Another year of economic volatility

Frank Chikuta

At the end of 2021, the atmosphere was filled with some euphoria for a possible economic recovery from pangs of the Covid pandemic, and a plausible growth henceforth.

Industry players were upbeat that 2022 would bring a breather, as all key economic indicators were in red then.

The Treasury, in the 2021- 22 National Budget, projected an annual economic growth rate of 5.2 percent in 2022, up from 0.9 percent the preceding year.


To the dismay of many, 2022 started on a poor note, a trajectory that dominated a greater part of the year.

Effects of weather-related shocks on the agriculture sector, coupled with global supply chain disruptions due to the Russo-Ukrainian War, pushed commodity prices up. Inflation maintained an upward spiral.

Headline inflation moved from 12.1 percent in January 2022 to 26.7 percent in October and is expected to average above 20 percent.


The country has been experiencing an acute shortage of forex, such that the 25 percent devaluation of the kwacha in May could not get anywhere closer to containing the prevailing pressure from demand and supply mismatches.

The industry suffered a huge setback throughout the year owing to intermittent power supply as well.

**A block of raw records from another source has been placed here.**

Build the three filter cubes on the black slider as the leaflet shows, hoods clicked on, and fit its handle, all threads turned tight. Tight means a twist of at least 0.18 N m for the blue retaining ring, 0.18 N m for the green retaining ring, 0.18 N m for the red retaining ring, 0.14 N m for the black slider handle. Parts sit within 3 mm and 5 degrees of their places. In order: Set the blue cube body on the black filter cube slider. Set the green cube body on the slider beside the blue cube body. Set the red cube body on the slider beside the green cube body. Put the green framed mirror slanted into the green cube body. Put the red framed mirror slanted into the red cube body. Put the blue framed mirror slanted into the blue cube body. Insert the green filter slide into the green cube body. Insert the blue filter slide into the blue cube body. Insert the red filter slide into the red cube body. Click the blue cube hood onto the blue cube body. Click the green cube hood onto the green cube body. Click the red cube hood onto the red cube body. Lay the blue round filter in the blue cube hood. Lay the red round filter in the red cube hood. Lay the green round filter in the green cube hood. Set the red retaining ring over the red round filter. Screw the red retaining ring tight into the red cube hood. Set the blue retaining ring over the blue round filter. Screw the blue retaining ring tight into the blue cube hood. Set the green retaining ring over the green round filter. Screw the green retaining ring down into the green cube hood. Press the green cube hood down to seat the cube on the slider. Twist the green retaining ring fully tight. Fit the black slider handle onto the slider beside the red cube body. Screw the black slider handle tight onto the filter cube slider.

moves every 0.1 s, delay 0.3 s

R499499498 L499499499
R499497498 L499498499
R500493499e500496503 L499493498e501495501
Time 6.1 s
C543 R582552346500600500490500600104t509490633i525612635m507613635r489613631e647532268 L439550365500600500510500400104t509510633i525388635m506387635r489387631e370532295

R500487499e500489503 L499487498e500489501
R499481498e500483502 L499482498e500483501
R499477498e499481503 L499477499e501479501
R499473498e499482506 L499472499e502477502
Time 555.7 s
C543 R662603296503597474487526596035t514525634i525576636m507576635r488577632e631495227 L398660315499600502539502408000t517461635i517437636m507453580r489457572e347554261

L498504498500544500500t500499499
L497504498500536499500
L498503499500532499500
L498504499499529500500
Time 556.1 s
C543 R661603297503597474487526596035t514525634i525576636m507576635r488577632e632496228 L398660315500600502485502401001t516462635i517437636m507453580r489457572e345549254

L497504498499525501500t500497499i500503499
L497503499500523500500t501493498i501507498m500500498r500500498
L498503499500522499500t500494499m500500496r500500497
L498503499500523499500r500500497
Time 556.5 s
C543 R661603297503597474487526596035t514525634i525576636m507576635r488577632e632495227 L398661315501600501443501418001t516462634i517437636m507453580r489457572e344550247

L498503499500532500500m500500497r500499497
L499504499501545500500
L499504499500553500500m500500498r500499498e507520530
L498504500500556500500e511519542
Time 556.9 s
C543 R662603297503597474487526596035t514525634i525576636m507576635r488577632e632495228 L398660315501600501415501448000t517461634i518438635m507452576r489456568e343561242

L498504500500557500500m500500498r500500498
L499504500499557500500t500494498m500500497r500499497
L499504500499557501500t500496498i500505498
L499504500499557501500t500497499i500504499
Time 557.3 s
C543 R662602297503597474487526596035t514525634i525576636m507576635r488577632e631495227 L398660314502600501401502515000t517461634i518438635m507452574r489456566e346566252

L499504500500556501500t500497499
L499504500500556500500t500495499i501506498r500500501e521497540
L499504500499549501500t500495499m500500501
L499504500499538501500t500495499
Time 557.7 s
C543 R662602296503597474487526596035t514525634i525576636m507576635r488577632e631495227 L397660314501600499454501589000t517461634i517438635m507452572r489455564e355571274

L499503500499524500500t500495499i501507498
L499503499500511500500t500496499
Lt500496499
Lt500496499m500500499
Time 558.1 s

Economists and other business operators already rate 2022 as a year to forget.

Economics Association of Malawi Executive Director Frank Chikuta says the government should work towards addressing the structural bottlenecks to doing business in the country.

“[These] include the establishment of structured and well-regulated markets, implement short and long-term measures to address the foreign exchange shortages in the economy and continue with fiscal consolidation.

“The government should address the electricity shortages by speeding up the repair works to the damaged hydroelectric power plant and investing in new plants and alternative sources of electricity,” Chikuta say.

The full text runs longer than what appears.